[Sderby] Procmail & Spam assasin

Wed Jun 25 11:36:01 2003

On Tue, 24 Jun 2003 19:10:33 +0100, you wrote:

>Mike,
>
>Which MTA are you using?  I assume either Postfix or Sendmail?  Have you
>perhaps looked at Exim4?  It has, part of the MTA a component called =
Exiscan
>which works a treat on my mailservers.  I have used SpamAssasign, but =
find
>Exisan works great for my needs.
>
Eeek.  ExiScan is a great bit of kit, but unless you *need* to do an
SMTP reject based on whether it's thought to be spam is *hideously*
overkill.  It has it's place (which is why it exists) but by far the
easiest way is to call spamassassin from your .procmailrc.  This has
the advantage that you can use the new bayesian filtering and correct
it's wrong guesses, as you haven't rejected the mail, you get to build
up a spam corpus which after a while makes spamassassin really
accurate.

I've got some excellent procmailrc rules (below) for splitting up
mailing lists into mailboxes too.  These rules are fairly process
bound, but are completely generic - you just need these rules to
manage all your mailing lists, now and in the future, they beat having
to add a new procmailrc entry for each list you subscribe to.

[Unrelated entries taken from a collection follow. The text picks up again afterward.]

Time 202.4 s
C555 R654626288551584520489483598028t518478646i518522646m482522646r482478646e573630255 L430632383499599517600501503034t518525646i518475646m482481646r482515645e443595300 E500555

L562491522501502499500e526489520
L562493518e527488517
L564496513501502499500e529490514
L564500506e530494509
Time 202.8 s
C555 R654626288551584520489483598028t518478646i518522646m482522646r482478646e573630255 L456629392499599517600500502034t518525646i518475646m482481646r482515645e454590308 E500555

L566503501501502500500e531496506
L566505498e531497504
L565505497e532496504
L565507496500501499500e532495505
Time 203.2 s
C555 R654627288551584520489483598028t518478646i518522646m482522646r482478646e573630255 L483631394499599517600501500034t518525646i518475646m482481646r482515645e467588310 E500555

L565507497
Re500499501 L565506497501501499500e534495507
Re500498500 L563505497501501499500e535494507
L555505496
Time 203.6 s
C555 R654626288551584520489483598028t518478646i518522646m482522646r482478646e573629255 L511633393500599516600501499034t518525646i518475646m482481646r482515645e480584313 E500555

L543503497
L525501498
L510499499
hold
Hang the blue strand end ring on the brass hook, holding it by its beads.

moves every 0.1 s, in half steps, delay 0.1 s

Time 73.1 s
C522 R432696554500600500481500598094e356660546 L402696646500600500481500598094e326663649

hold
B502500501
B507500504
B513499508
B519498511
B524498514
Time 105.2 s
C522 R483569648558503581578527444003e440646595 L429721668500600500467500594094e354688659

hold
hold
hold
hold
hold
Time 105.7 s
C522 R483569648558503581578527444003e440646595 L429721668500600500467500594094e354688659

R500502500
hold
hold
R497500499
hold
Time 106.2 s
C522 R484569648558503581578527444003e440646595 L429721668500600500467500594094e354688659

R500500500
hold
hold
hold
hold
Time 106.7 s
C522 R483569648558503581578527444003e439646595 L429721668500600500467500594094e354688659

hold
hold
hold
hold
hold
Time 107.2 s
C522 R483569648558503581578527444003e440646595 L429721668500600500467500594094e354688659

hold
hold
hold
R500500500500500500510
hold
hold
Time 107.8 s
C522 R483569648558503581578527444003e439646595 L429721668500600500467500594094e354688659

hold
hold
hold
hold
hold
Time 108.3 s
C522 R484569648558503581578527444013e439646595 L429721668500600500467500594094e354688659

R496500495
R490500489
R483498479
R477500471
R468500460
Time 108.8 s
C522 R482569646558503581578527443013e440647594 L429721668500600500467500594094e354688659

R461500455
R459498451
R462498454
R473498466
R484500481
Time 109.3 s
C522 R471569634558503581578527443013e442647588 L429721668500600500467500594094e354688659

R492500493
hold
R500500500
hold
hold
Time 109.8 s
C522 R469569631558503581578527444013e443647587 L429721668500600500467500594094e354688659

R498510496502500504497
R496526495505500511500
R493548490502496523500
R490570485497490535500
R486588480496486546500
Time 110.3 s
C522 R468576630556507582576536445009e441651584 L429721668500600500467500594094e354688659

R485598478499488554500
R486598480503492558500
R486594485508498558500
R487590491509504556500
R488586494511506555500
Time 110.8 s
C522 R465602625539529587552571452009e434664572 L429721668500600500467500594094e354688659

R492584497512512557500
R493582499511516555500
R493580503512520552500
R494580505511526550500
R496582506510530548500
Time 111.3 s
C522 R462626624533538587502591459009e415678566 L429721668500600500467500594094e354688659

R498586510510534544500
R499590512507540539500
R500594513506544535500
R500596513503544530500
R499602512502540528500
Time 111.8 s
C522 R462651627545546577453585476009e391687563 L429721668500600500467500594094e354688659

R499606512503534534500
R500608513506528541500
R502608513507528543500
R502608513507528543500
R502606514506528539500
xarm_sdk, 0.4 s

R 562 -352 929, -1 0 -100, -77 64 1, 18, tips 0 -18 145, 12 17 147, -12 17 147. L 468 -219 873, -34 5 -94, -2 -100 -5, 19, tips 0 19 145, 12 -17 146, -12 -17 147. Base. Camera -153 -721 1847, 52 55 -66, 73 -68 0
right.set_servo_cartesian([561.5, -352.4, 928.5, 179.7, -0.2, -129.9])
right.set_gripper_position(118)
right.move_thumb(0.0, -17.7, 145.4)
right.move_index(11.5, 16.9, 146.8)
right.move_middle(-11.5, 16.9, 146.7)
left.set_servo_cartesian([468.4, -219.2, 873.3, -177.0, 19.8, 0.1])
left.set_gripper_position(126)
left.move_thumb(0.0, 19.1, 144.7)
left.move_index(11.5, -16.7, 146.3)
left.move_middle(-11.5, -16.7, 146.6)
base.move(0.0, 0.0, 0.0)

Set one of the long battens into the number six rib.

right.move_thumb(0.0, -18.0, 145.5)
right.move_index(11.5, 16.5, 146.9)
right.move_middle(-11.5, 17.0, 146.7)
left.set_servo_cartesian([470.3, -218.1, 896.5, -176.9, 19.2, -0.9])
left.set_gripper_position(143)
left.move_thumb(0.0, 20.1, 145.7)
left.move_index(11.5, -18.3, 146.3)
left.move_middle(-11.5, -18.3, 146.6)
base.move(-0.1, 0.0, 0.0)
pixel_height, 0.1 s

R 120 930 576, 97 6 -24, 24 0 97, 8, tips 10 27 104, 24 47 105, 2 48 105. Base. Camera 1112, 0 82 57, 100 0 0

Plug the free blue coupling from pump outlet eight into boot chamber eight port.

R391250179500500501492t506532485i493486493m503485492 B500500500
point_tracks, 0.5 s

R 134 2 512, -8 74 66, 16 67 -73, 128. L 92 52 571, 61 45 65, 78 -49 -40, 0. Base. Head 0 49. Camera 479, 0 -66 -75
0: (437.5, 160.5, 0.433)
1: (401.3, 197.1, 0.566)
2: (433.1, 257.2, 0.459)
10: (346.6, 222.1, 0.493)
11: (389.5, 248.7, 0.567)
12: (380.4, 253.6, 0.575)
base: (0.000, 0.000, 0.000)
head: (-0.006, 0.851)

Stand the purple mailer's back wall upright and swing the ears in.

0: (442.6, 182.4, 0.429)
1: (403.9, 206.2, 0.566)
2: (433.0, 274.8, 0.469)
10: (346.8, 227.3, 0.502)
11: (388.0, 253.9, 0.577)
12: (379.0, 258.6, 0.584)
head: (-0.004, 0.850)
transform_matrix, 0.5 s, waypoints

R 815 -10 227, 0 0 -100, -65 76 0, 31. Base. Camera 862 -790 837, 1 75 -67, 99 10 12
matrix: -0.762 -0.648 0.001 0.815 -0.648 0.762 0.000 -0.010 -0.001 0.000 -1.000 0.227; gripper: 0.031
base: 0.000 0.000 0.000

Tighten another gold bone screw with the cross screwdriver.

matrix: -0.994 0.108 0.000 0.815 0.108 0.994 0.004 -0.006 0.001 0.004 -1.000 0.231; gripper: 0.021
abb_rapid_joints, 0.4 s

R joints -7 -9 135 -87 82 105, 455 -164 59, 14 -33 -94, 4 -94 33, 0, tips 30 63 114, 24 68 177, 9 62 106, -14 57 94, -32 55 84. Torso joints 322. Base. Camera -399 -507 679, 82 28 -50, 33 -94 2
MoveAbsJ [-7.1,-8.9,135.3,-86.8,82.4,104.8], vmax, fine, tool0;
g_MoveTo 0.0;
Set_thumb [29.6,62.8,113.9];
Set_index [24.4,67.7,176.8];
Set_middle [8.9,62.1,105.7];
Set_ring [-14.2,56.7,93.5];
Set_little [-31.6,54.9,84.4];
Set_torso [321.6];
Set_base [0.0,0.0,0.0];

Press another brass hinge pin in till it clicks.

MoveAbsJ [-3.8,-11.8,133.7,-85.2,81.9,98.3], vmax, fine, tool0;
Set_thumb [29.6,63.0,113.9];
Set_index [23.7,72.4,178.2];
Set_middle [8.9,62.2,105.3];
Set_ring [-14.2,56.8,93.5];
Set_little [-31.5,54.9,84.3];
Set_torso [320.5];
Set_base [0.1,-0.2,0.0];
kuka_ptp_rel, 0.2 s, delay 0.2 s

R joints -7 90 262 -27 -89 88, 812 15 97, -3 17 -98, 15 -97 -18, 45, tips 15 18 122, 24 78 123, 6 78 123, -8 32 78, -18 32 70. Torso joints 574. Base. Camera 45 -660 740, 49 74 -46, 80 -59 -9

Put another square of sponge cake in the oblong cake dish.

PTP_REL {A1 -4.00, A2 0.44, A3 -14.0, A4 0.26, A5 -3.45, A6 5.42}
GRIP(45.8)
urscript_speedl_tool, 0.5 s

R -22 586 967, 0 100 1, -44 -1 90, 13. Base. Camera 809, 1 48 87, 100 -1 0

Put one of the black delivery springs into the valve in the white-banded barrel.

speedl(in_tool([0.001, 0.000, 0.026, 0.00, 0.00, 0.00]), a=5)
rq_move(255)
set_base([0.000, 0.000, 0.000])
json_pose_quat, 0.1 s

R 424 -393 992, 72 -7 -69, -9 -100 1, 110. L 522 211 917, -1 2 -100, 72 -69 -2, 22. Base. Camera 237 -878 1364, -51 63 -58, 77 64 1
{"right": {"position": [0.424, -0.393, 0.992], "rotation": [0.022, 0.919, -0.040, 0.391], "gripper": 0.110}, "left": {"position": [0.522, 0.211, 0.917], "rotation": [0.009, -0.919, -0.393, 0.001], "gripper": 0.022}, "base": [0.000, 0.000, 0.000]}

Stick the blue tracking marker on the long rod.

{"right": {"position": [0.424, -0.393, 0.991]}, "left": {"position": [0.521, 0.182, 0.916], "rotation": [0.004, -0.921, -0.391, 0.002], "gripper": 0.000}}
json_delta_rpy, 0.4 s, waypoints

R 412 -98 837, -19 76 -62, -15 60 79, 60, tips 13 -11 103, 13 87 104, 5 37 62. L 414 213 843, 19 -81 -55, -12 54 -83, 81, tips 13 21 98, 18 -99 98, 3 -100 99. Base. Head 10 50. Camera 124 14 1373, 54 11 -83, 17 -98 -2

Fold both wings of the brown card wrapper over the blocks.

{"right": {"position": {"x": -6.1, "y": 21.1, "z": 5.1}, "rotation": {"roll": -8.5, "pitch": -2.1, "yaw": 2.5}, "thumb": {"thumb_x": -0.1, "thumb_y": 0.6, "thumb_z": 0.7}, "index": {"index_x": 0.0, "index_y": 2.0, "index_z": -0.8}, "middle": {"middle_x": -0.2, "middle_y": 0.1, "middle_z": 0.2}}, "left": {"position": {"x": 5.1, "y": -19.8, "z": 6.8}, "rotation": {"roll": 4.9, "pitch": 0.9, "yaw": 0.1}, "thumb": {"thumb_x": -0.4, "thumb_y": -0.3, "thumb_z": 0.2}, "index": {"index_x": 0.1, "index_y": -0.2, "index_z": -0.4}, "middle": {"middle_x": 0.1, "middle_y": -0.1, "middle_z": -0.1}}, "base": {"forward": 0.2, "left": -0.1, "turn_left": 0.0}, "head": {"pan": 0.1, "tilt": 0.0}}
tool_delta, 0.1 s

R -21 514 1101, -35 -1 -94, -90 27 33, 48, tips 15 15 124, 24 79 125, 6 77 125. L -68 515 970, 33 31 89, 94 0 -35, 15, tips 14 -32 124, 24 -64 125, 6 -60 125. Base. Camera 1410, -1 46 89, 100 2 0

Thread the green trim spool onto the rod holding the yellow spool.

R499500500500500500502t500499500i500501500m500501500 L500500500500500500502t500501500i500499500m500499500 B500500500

They will get procmail to place the messages into mailboxes named by
the root of the mailing list (south derby LUG posts go into a mailbox
called "sderby") and these mailboxes are created in the "lists"
subdirectory of wherever your mail directory is.

--- begin procmailrc snippet

:0:
* ^X-BeenThere: \/[^@]+
lists/`echo $MATCH | sed -e 's/[\/]/_/g'`

:0:
* ^Delivered-To: mailing list \/[^@]+
lists/`echo $MATCH | sed -e 's/[\/]/_/g'`

:0:
* X-Mailing-List: <\/[^@]+
lists/`echo $MATCH | sed -e 's/[\/]/_/g'`

:0:
* X-Loop: \/[^@]+
lists/`echo $MATCH | sed -e 's/[\/]/_/g'`

--- end procmailrc snippet.

I've also got some mutt config lines that go with it, available on
request so that mutt auto-handles all lists for you.  But as no-one
except me seems to use a non-GUI mailer, I won't waste any more
bandwidth.  Mail me privately for details...

If you do go down the route of spamassassin - which I'd thoroughly
recommend; in my experience its a stunningly good piece of software,
even without the bayesian filtering that got added a while ago - then
don't use spamassassin in standalone mode, but use the spamd facility
instead.  The reason for this is that spamassassin is written in perl,
and if you call it for every sinlge piece of mail, it can very quickly
bog down the system because it spends most of it's time loading and
unloading perl - I had a flood of 100 messages come from a stalled
mailserver for a list, and it completely stuffed my Athlon 1700+
server, pinning it to 100% processor usage, and exhausting all 900Mb
RAM.  Just a friendly warning :)

Hope this helps.

Dave.